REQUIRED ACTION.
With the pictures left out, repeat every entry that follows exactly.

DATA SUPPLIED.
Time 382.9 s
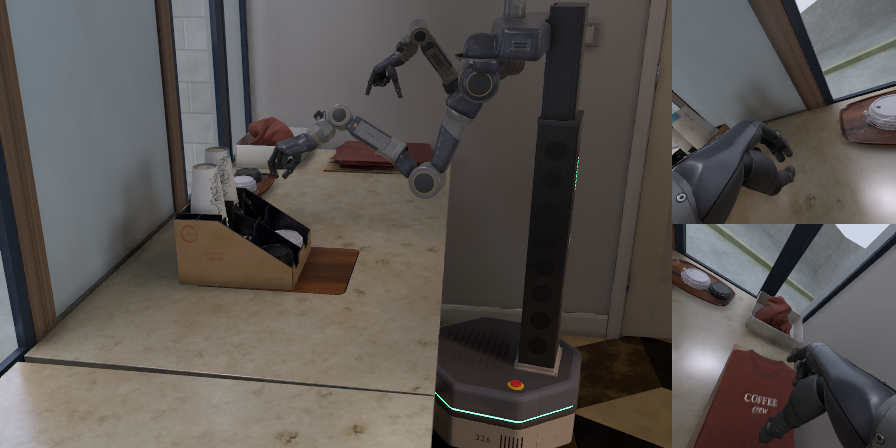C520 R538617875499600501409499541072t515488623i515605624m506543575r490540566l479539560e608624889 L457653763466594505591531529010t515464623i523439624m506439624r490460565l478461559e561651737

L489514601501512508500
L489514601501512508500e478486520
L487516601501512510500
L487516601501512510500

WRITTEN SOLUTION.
Time 382.9 s
C520 R538617875499600501409499541072t515488623i515605624m506543575r490540566l479539560e608624889 L457653763466594505591531529010t515464623i523439624m506439624r490460565l478461559e561651737

L489514601501512508500
L489514601501512508500e478486520
L487516601501512510500
L487516601501512510500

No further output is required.